Collection
Revolutionary Words
The words of the American Revolution are very much alive today. When Americans consider the nation’s founding, our discussion rarely revolves around battles, but turns instead to pamphlets, propaganda, and protest; the lofty phrases that inspired the masses, and the detailed arguments used to justify independence. For generations, we’ve memorized the Founders’ famous quotations in school, recited them in our civic commemorations, and invoked them regularly in our political discourse. We pick apart the nation’s founding documents to try to understand what the Founders intended them to mean at the time, and contemplate what they mean for our law, public policy, and social identity today. At the same time, some of the phrases we attribute to the Founders may not have ever been written or uttered by them. This collection of contemporary writings about quotations and catch-phrases from the revolutionary lexicon prompts us to take another read.

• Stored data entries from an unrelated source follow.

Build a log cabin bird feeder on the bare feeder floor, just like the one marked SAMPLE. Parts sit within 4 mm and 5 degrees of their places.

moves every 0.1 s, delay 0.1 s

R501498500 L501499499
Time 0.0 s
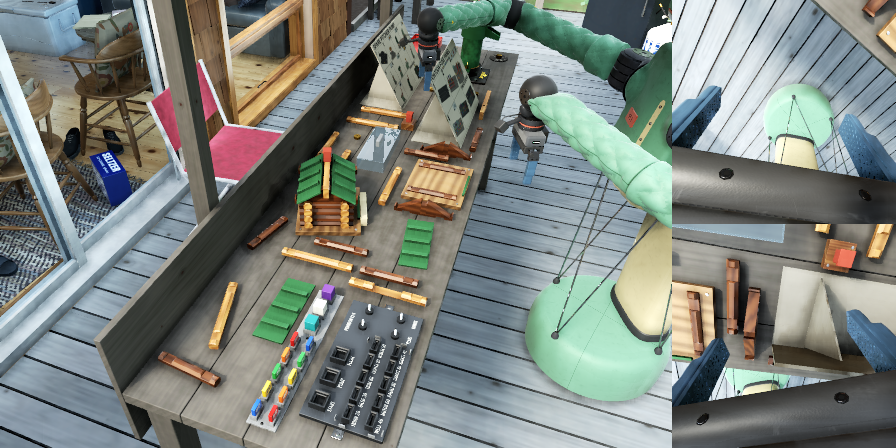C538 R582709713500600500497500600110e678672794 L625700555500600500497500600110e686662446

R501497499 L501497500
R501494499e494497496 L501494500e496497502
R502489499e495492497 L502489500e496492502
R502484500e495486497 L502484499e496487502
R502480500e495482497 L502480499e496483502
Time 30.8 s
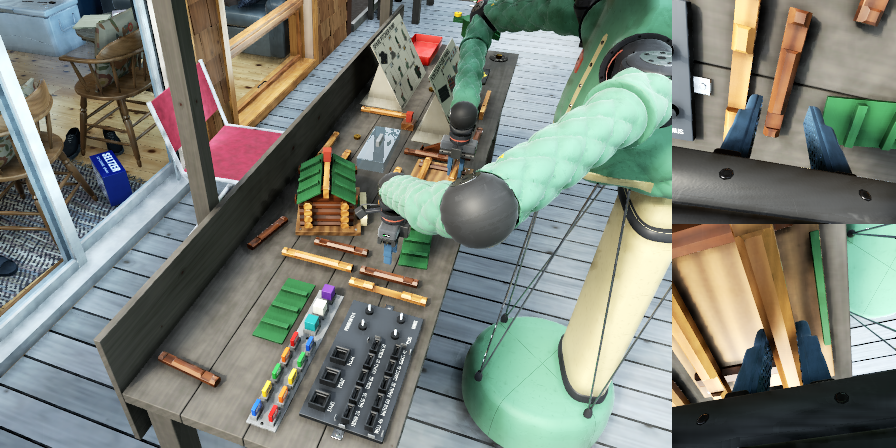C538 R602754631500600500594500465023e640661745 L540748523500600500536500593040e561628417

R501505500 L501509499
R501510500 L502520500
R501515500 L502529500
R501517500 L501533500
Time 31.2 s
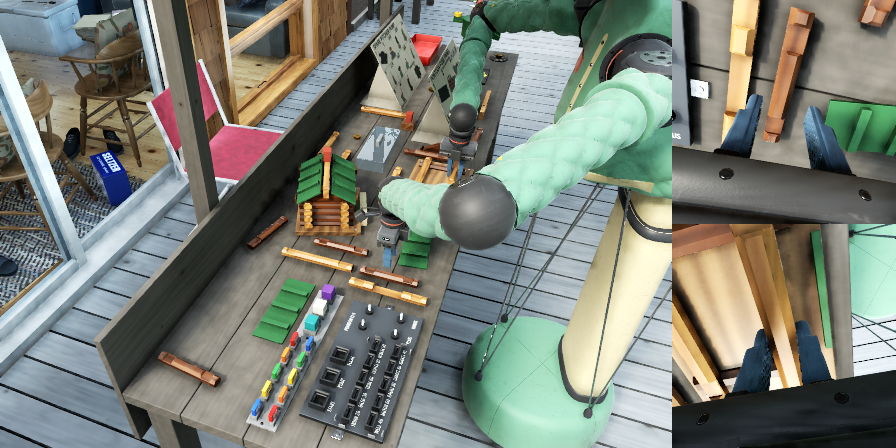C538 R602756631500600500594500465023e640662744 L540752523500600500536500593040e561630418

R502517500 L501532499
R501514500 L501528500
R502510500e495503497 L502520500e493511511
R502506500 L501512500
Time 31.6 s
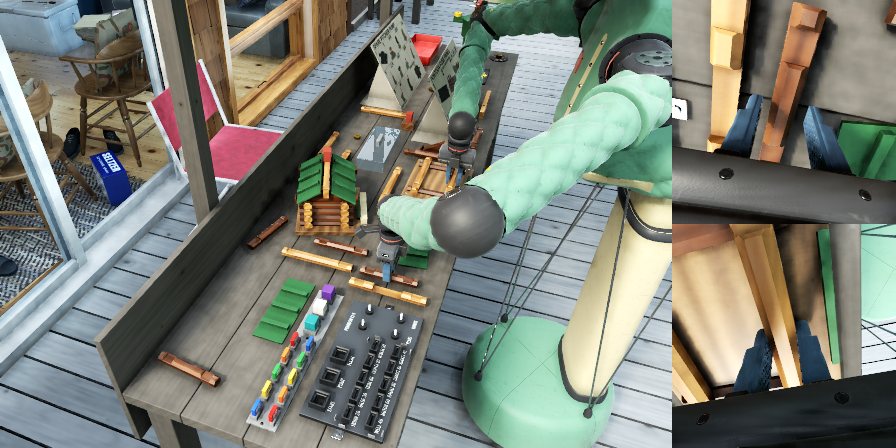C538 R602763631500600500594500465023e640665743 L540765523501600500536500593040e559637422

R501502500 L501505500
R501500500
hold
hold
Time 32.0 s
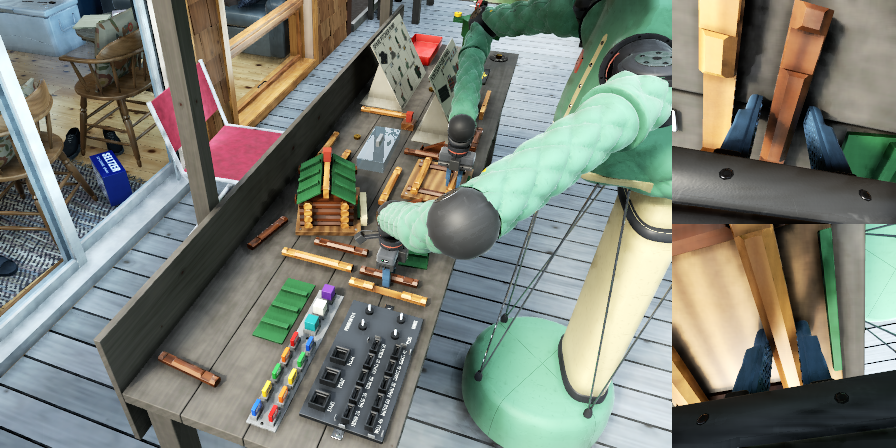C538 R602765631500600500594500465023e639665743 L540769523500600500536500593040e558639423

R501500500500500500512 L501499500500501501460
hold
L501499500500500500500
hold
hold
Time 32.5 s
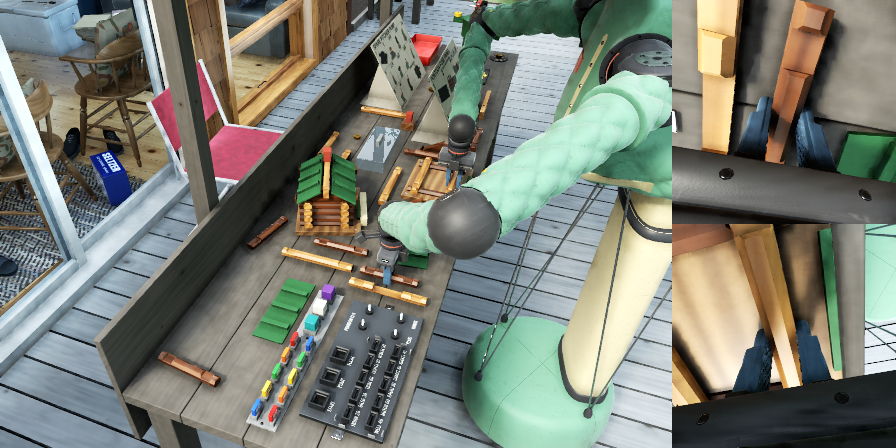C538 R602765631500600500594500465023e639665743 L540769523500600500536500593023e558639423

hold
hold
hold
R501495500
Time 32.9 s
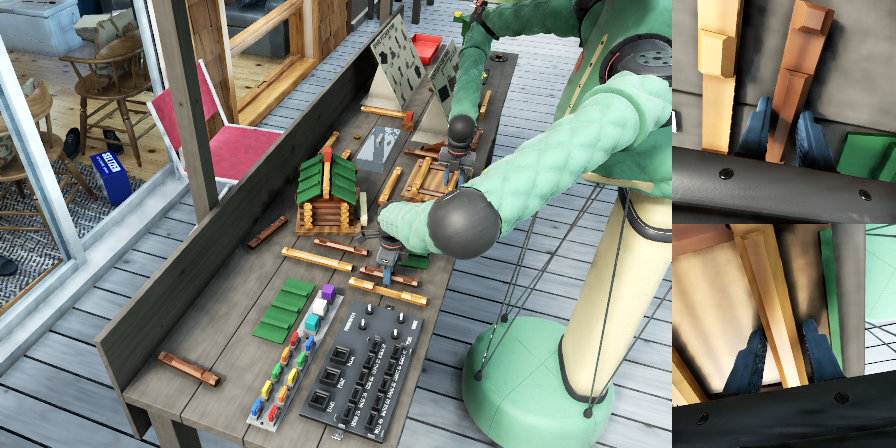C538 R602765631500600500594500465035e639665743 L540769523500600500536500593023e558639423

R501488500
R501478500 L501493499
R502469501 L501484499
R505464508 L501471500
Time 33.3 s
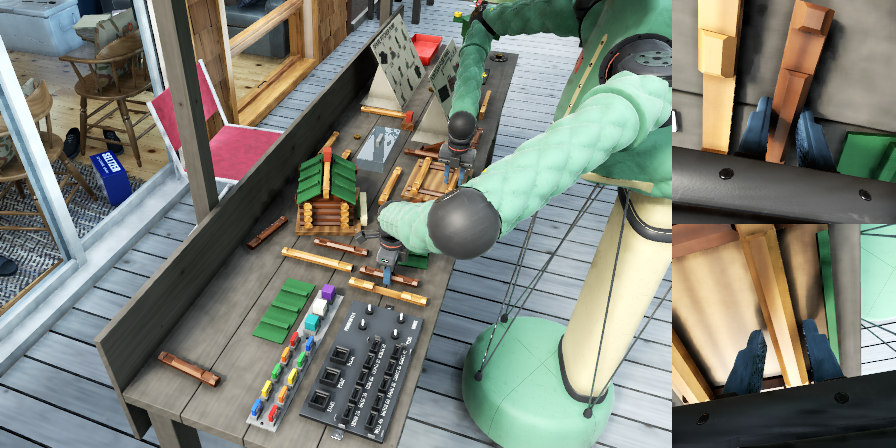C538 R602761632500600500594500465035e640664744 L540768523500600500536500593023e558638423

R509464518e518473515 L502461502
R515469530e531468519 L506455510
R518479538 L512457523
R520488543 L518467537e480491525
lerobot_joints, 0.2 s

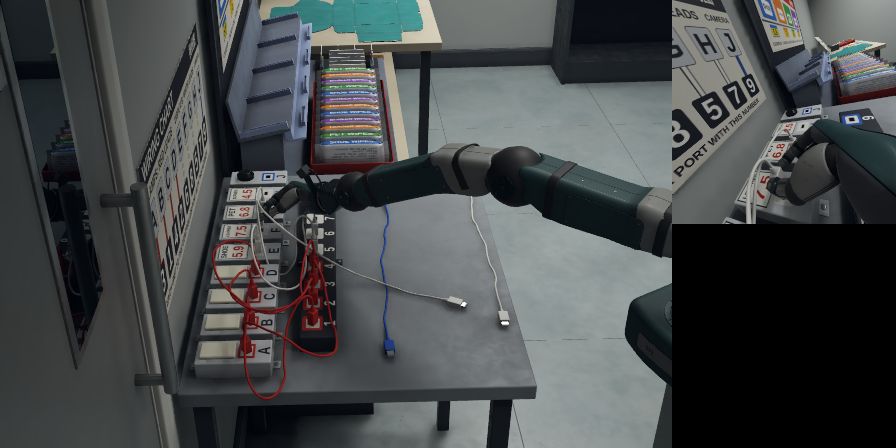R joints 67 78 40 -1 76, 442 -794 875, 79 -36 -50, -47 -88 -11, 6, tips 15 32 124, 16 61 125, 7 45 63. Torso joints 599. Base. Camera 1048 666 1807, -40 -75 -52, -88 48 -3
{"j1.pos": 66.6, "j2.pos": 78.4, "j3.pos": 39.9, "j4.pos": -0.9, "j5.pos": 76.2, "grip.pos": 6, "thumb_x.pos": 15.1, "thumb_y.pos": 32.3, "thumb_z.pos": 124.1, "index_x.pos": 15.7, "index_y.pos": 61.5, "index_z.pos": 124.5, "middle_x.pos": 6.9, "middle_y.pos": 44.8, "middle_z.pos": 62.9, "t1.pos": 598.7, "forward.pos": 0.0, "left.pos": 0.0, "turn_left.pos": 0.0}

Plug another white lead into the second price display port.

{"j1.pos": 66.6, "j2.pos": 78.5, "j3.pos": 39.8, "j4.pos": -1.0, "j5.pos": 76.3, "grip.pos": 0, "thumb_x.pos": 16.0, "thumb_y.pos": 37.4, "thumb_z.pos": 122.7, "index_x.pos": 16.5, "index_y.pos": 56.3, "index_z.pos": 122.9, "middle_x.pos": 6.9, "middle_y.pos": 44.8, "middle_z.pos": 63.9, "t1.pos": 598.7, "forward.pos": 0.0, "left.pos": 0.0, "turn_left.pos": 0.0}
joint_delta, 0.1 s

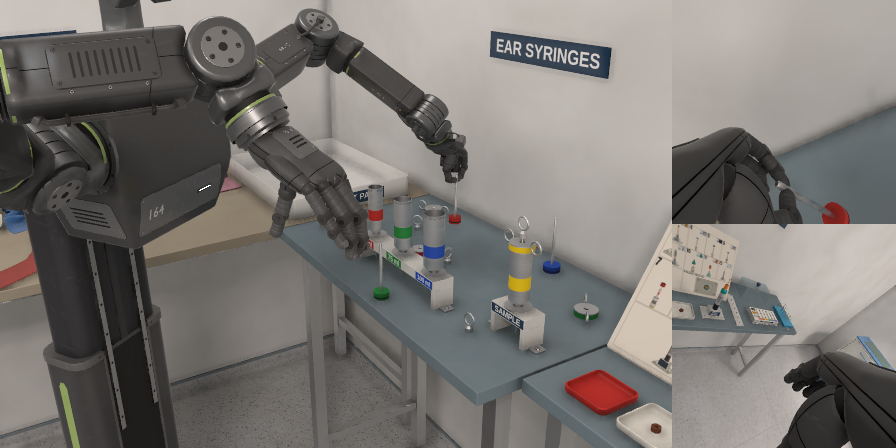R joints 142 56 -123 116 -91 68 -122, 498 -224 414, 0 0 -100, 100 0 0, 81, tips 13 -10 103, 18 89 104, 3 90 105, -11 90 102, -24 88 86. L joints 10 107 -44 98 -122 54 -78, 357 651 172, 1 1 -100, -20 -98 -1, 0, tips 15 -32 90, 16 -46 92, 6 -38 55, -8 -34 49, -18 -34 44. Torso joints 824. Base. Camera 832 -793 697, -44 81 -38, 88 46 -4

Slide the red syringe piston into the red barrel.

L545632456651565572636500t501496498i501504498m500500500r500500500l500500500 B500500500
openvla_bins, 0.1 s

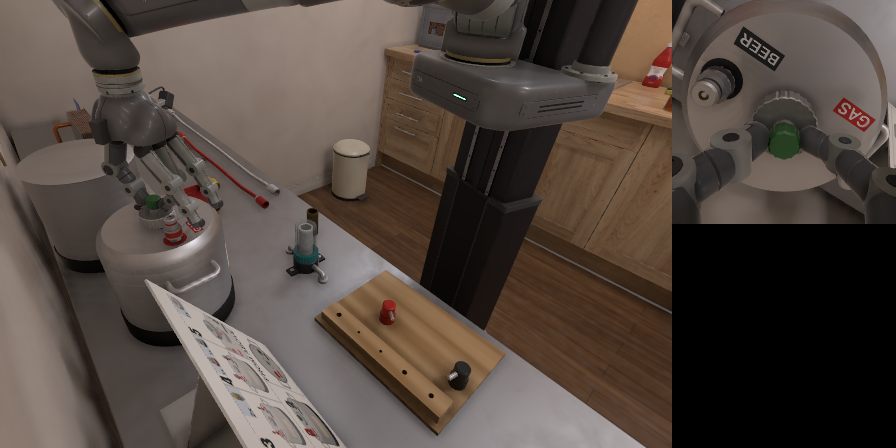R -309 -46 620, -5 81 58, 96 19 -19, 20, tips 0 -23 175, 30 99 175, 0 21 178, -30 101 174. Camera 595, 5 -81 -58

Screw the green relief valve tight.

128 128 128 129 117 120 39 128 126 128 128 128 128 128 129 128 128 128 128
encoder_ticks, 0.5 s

William Hogeland doesn't "think the Continental Congress that issued the Declaration of Independence brought forth, on this continent, a new nation, let alone a nation dedicated to a proposition, let alone the proposition that all men are created equal." Or at least they did not intend to. He makes the case that the Founders "didn’t have the ideals we wish they had," and that such a nation finally came about through Abraham Lincoln's interpretation of the Declaration.
"On the right to bear arms, the founders did not say what they meant, and did not mean what they said," William Hogeland argues. Madison wrote the Second Amendment with a deliberately weak and unclear sentence for the sake of the politics of the moment, to pacify his allies and deceive his opponents so everyone thought they won. We are still living with the consequences of his word choice today.